Temple Football: A pretty good return on investment

Don’t bet much on sports except on something which I think is undervalued.

So it could be weeks before scratching that itch but I scratched it on Sunday night, when a juicy Temple football bet appeared on the Parx sports website.

First, though, a look at the last bet that paid off.

Plucked $2 on a horse named Golden Tempo because that sounded a lot like “Golden Temple” and, at 23-1, thought he was undervalued given his last three races. Al Golden turning around Temple football was a real thing that made me do a deep dive on that horse and found that he won three of his prior four races–all at good tracks–coming into the Kentucky Derby.
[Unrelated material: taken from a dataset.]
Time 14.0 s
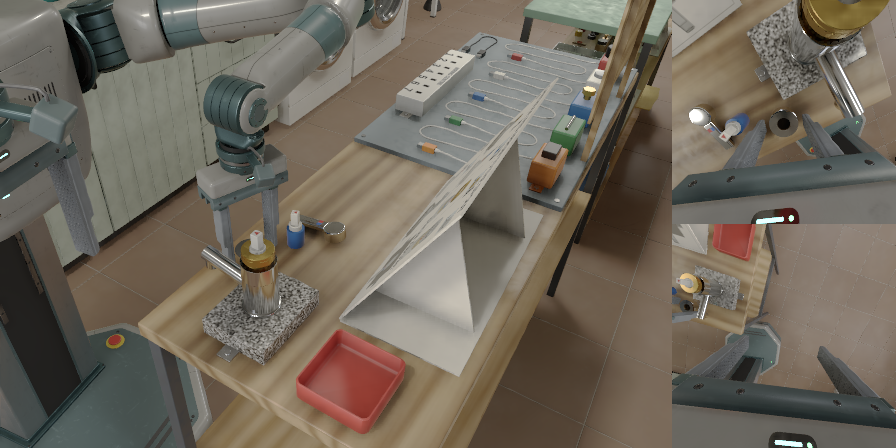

Plus, he wore No. 19 and my birthday is Juneteenth.

That hunch returned $48.30 when it won the race on the first Saturday in May.
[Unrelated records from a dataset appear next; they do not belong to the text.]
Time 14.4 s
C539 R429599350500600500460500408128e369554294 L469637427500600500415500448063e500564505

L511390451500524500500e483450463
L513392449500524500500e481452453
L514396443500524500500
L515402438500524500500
Was I kicking myself for not betting more?

No, because the first rule about sports betting is not to bet more than you can afford to lose.
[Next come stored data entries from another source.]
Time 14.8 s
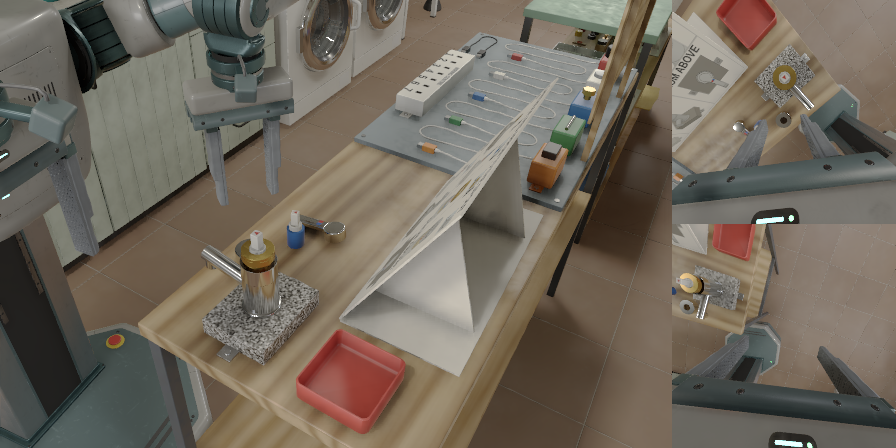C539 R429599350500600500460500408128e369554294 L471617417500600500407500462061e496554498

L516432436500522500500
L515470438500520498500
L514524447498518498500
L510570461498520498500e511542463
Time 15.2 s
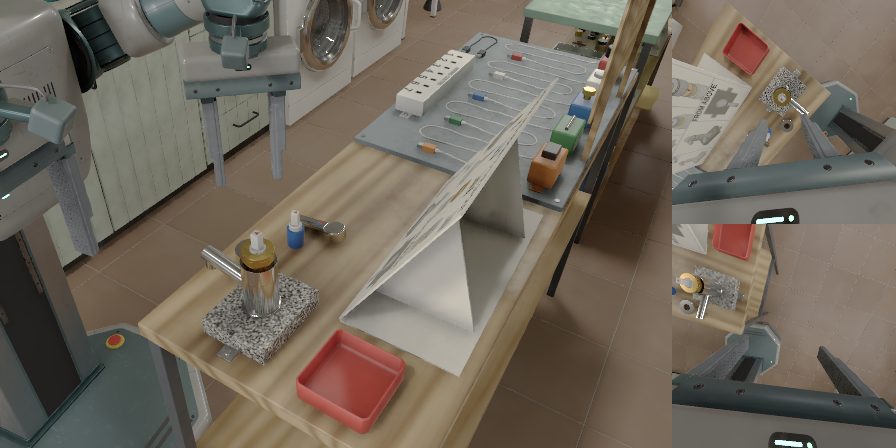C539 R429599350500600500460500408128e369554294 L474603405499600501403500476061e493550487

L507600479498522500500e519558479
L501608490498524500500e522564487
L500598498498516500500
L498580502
To me, that’s about $2 for a horse race and up to $10 for stronger hunches.

That’s where Temple football comes into play.

One thing about the Owls is that a championship game is never a moment too big for K.C. Keeler.

Even though our “official” prediction is 6-6 on the season (the schedule might be the toughest in the American Conference), I would not be surprised if Temple found itself in the championship game come December.

The reasoning is simple. Places like North Texas, Tulane, Memphis and USF have all new coaches. While there is significant talent remaining at those places, a lot of the “better” talent–including quarterbacks now at Auburn and Oklahoma State–left with their coaches for so-called greener pastures.

Those teams will undoubtedly come back to the American Conference pack.

(Really, if you look at it objectively, the road to the title runs through both academies but, for a place like Navy, there is no transformational quarterback like Blake Horvath.)

A team rising in that pack?

Temple.

The Owls not only kept their head coach–the winningest active one in Division I college football–but completed the trifecta by keeping their roster and adding to it.

As K.C. Keeler stated on Cherry and White Day, Temple was the only team in the G5 to keep every returning starter. It was also the only team with the No. 1 high school and No. 1 transfer portal class.

Jaxon Smolik might not have CFB experience but he has Elite 11 talent.

Stir all of those ingredients together and the stock to buy in the league is Temple. Whether it rises to contention is debatable, but, unlike last year, dreaming big is not all that unrealistic anymore.

Last year, Keeler told his first-year team he wanted them to be “unrealistic” and shoot for the title. He can’t use unrealistic this year given the turmoil throughout the rest of the league and the relative stability at Temple.

Plucking the price of a warm beer at LFF on the Owls for a $460 return doesn’t seem unreasonable now. If Golden Tempo can win the Derby, a Golden Temple $10 bet might come through, too.